I mean, there were some attempts to film the paint falling slow-motion onto the canvas, etc., but anything that reeked of "Look at this" I took out. It didn't belong in the movie.

There are a number of paintings shown in the film that look like Pollock originals. Were they?

One of the greatest challenges to me was to present the work accurately, because he really lived with his work; it really was his life. We got permission from the Pollock-Krasner Foundation, from Charles Bergman and the president, Eugene Thaw, for rights to the images.

At first, I was going to try to film the images at the retrospective and then CGI [computer-generated image] them into the movie, which would have been incredibly expensive. Our production designer, Mark Freedberg, said he could get great scenic artists to re-create Pollocks, because no one was going lend them to us -- you know, the insurance alone would be the budget of the movie. So a group of artists re-created his masterpieces, and I was blown away. I really didn't think it could be done. They work great cinematically, and that's one of the aspects of the film I'm most proud of.

You yourself painted in the film. You've been painting for a while in preparation. How'd you learn to do it?

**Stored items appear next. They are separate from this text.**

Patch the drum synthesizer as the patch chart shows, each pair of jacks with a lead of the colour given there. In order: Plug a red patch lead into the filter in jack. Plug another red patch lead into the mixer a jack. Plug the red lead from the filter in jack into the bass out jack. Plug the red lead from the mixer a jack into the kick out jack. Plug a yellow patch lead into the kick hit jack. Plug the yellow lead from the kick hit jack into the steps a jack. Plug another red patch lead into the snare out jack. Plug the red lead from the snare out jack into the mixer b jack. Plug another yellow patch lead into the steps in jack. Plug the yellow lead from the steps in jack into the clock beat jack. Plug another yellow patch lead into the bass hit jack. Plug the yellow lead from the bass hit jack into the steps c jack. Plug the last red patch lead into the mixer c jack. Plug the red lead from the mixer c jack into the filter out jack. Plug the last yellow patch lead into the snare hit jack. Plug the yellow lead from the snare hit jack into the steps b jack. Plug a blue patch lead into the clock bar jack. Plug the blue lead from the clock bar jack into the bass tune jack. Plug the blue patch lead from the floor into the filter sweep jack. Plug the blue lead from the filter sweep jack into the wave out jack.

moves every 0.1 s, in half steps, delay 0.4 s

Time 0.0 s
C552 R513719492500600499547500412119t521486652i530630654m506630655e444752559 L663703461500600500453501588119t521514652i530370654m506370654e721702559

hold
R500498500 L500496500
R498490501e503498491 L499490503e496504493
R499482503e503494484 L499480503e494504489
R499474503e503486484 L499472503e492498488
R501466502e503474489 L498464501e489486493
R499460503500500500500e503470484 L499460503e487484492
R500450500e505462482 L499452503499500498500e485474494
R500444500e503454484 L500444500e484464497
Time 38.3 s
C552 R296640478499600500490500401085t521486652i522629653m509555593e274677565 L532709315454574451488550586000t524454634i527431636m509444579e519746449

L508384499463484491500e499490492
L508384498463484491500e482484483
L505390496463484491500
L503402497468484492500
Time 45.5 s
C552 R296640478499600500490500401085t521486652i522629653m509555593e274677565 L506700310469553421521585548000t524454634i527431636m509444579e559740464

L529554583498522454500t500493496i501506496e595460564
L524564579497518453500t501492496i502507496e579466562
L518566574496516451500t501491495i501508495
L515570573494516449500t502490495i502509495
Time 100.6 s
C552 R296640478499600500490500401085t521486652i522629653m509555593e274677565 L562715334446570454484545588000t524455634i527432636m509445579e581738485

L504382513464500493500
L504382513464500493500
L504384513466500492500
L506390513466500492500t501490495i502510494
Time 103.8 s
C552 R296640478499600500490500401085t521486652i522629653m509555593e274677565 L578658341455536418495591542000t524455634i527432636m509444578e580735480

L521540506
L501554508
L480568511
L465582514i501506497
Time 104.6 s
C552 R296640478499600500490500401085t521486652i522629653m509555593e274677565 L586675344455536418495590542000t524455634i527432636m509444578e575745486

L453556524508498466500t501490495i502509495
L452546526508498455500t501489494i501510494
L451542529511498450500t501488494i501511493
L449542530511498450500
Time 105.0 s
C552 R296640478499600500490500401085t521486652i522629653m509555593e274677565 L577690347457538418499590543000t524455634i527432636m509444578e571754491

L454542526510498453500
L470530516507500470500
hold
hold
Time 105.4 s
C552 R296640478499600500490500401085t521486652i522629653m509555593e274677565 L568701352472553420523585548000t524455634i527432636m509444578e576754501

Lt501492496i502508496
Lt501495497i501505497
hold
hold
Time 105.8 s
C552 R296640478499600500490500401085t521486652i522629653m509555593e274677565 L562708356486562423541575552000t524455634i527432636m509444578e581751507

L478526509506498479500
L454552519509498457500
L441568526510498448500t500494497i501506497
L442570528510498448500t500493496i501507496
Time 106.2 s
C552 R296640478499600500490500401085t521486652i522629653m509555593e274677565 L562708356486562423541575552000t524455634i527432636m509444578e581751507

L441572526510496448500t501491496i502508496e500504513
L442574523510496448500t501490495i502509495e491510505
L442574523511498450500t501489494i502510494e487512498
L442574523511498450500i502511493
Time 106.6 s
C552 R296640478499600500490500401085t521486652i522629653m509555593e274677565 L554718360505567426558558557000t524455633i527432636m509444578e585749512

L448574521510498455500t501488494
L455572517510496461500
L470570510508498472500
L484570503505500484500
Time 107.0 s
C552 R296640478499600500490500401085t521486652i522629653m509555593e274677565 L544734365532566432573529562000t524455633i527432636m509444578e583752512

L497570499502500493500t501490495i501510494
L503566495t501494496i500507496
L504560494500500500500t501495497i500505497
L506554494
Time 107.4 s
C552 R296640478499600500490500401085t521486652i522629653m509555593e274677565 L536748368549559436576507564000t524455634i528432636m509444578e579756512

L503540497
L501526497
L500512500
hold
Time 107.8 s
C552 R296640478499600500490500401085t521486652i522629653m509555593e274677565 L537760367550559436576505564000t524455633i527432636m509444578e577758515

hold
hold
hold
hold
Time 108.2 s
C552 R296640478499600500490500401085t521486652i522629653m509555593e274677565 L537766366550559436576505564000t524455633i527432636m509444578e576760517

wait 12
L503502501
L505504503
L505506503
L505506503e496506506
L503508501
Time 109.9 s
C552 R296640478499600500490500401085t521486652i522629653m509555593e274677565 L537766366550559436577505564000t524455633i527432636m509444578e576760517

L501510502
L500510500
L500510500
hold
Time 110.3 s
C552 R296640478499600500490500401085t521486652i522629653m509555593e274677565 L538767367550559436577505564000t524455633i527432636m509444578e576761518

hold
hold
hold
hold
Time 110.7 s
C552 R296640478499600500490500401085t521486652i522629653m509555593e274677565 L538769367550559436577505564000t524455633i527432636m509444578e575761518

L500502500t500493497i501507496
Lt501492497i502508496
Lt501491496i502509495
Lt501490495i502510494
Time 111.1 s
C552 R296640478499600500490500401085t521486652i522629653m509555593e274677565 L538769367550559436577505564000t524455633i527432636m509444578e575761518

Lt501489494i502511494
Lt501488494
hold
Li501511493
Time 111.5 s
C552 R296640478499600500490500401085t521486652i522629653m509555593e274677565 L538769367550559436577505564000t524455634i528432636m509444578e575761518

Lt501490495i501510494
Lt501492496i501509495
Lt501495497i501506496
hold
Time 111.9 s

The drip-pour technique is something that I studied myself and worked on for a good eight or nine years prior to filming. I built a studio on the lower part of my property so I could work on larger canvases. I really wanted to get to a point where I could paint for myself -- not so much imitating Pollock per se, or painting in his style, but trying to create something that meant something to me and learn what it means to face a canvas and to live with the work you're trying to create.

Any plans to exhibit these paintings in the future?

No. They were really more of a process than doing something to try to put in a gallery somewhere.

Was the experience of directing fulfilling for you?

It was certainly challenging, and I did relish not so much being in control, but having the say-so over what this film would become, because I'd worked so long and hard on it. I would like to direct again in the future, but it would have to be something that was very personal, that I would need to do, and it probably won't be anytime soon.


By Stephan Cox

Stephan Cox is a writer in New York.